To assess the influence of illumination, MAEs were calculated per participant for both bright and dark conditions and averaged per scenario. Our null hypothesis (H0) was that the error distributions would not differ across illumination settings. The alternative hypothesis (Ha) was that there would be a statistically significant difference would exist. A two-sided Wilcoxon signed-rank test was used to compare paired MAE values, assessing whether the median difference in MAE between the two lighting conditions was significantly different from zero.

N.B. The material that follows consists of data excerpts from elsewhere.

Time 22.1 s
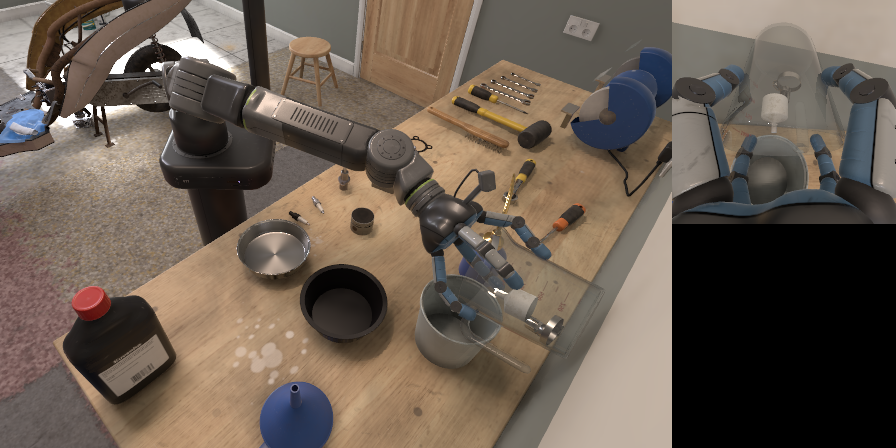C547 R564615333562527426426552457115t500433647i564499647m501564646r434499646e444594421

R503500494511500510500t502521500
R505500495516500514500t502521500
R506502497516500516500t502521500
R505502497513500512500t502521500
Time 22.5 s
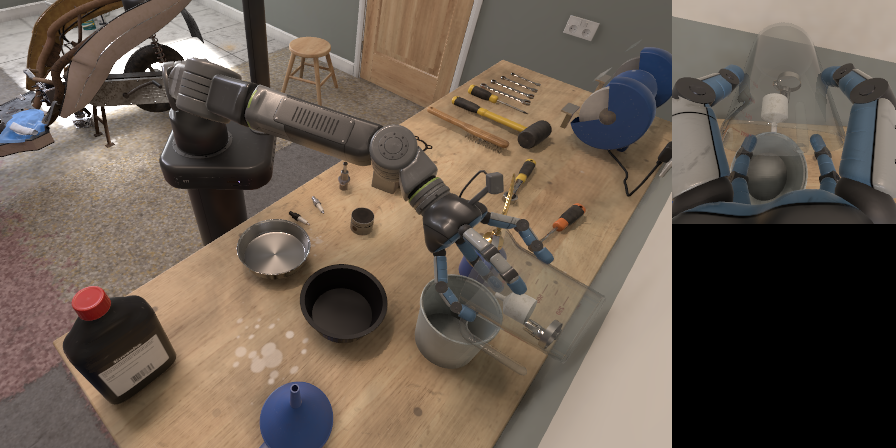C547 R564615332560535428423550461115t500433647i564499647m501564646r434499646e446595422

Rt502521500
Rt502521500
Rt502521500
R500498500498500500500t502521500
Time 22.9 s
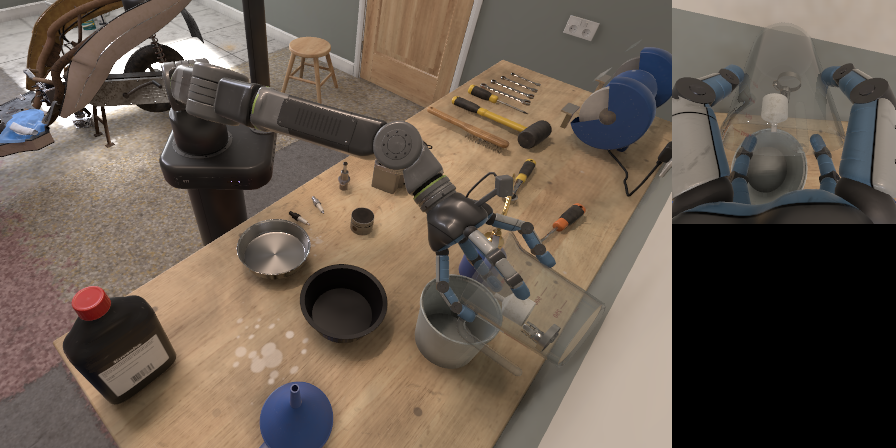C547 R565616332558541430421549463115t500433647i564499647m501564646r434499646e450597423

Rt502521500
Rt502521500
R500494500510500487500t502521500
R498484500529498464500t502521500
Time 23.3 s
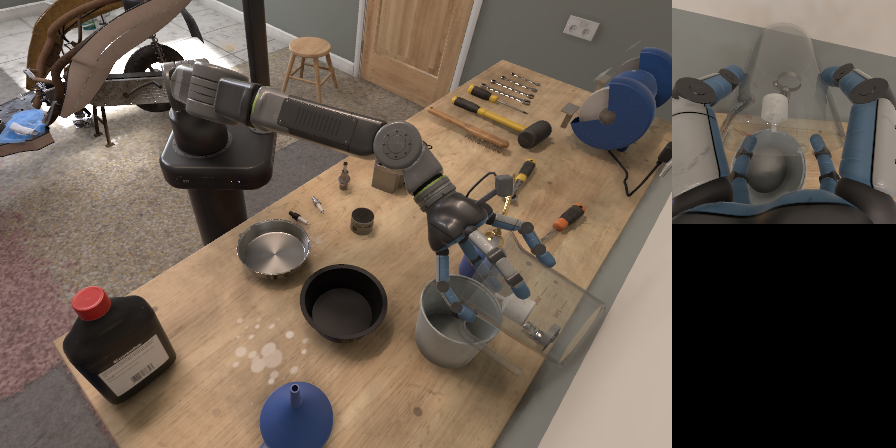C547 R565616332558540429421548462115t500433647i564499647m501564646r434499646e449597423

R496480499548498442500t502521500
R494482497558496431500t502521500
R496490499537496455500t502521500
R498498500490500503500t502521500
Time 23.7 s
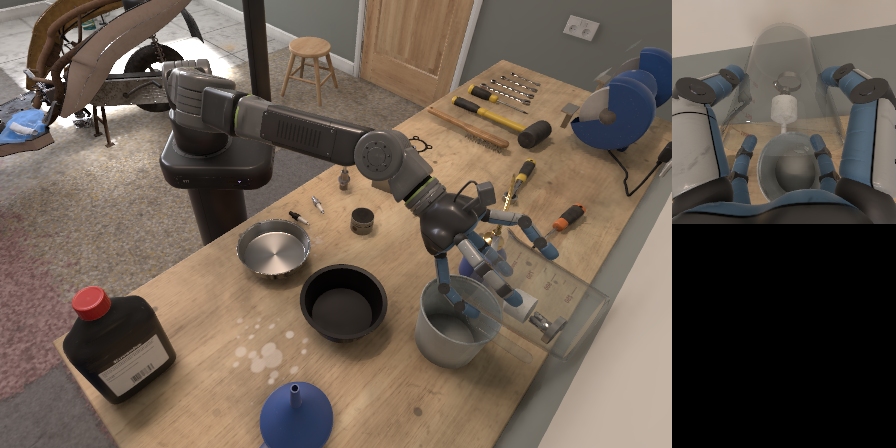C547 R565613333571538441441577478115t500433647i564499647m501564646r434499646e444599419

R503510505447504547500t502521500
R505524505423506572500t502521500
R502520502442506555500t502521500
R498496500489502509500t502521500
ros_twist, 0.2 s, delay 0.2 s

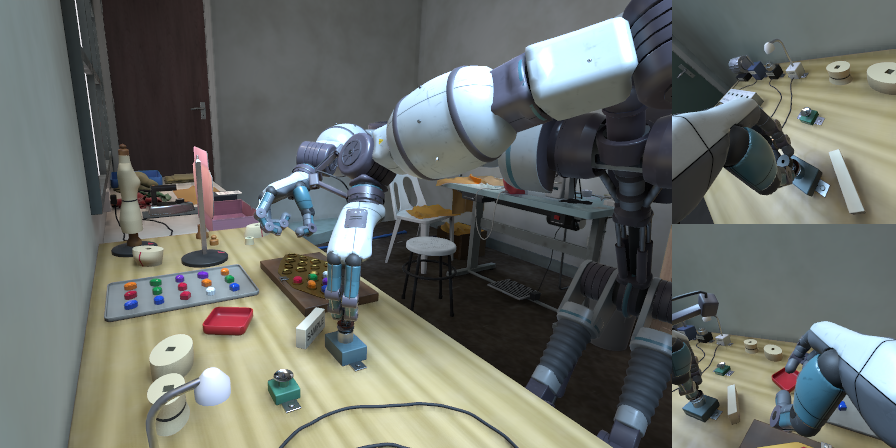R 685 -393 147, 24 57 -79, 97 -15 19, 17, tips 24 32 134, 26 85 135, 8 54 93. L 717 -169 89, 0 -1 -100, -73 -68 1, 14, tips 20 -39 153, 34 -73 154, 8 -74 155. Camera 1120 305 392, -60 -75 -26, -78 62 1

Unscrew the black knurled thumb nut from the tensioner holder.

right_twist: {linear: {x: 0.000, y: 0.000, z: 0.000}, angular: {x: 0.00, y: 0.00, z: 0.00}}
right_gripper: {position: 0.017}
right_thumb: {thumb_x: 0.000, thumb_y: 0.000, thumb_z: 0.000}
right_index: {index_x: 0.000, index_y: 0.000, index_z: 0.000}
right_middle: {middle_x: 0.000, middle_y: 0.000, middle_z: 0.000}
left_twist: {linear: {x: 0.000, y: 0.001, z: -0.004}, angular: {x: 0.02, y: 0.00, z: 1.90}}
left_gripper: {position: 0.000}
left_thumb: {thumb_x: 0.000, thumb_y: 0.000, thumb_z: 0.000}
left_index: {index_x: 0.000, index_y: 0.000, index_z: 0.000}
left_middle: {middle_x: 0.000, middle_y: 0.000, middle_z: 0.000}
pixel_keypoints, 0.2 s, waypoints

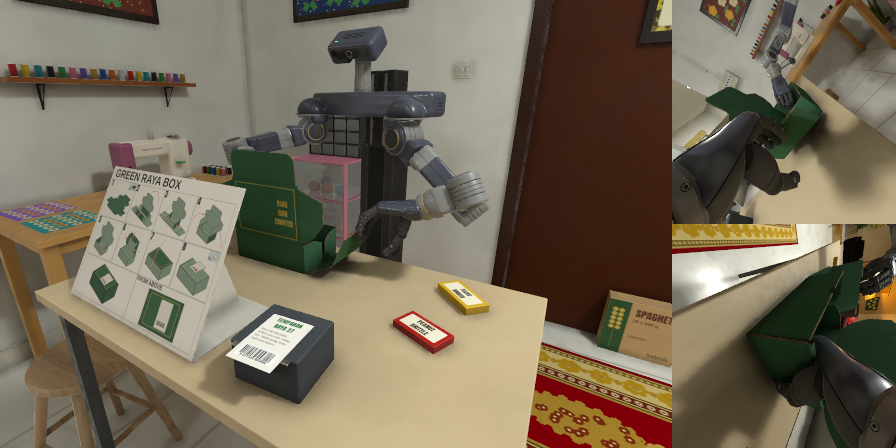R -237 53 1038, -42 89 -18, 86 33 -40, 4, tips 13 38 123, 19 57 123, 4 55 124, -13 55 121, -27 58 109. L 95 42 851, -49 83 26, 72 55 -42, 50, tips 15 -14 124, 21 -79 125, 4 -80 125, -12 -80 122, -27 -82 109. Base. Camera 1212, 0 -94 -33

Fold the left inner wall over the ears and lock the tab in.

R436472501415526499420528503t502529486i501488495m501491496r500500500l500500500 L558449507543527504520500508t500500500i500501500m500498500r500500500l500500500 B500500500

Impact of elevated heart rate

We also examined the effect of heart rate on model performance by dividing the data into recordings with heart rates below 80 bpm (Low-HR) and above 80 bpm (High-HR). This threshold was chosen as a midpoint between typical bradycardia (<60 bpm) and tachycardia (>100 bpm). Only participants with data in both ranges (n = 21) were included. The MAEs were calculated per participant for both the Low-HR and High-HR conditions and averaged per scenario. The Low-HR group had a mean heart rate of 72.6 ± 5.0 bpm, with a median heart rate of 73.6 bpm (range 58.2–78.4 bpm). The High-HR group had a mean heart rate of 89.4 ± 11.4 bpm, with a median heart rate of 86.4 bpm (range 81.3–133.3 bpm). The null hypothesis (H0) stated no difference in error distributions between the two heart rate conditions. Based on prior literature suggesting higher errors at elevated heart rates10,29, our directional alternative hypothesis (Ha) was that the median of the differences in estimation errors would be significantly greater in the >80 bpm group (i.e., MAE>80bpm > MAE<80bpm). A one-sided Wilcoxon signed-rank test was used to test this directional hypothesis.